Overview: For each question, show your R code that you used to answer each question in the provided chunks. When a written response is required, be sure to answer the entire question in complete sentences outside the code chunks. When figures are required, be sure to follow all requirements to receive full credit. Point values are assigned for every part of this analysis.
Helpful: Make sure you knit the document as you go through the assignment. Check all your results in the created HTML file.
Submission: Submit via Canvas. Must be submitted as an HTML file generated in RStudio.

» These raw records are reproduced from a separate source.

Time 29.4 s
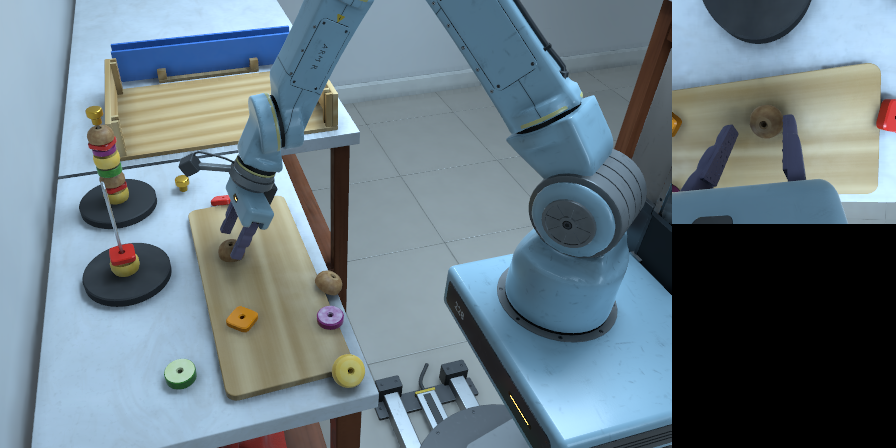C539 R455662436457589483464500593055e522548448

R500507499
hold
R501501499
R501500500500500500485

Does high cholesterol lead to high crime rates? Probably not. This
data analysis assignment is separated into two parts which cover
material from the lectures on tidy data and joins. In Part 1, you will
demonstrate the basic concept of joins by connecting relational data
involving a cholesterol study. For this segment,
pivot_longer
and pivot_wider
will be utilized
to create a single tidy dataset ready for analysis. In Part 2, we will
join 5 datasets.
# Data for Part 1
CHOL1=read_csv("Cholesterol.csv")
CHOL2=read_csv("Cholesterol2.csv")
# Data for Part 2
VIOLENT=read_csv("FINAL_VIOLENT.csv")
ZIP=read_csv("FINAL_ZIP.csv")
STATE_ABBREV=read_csv("FINAL_STATE_ABBREV.csv")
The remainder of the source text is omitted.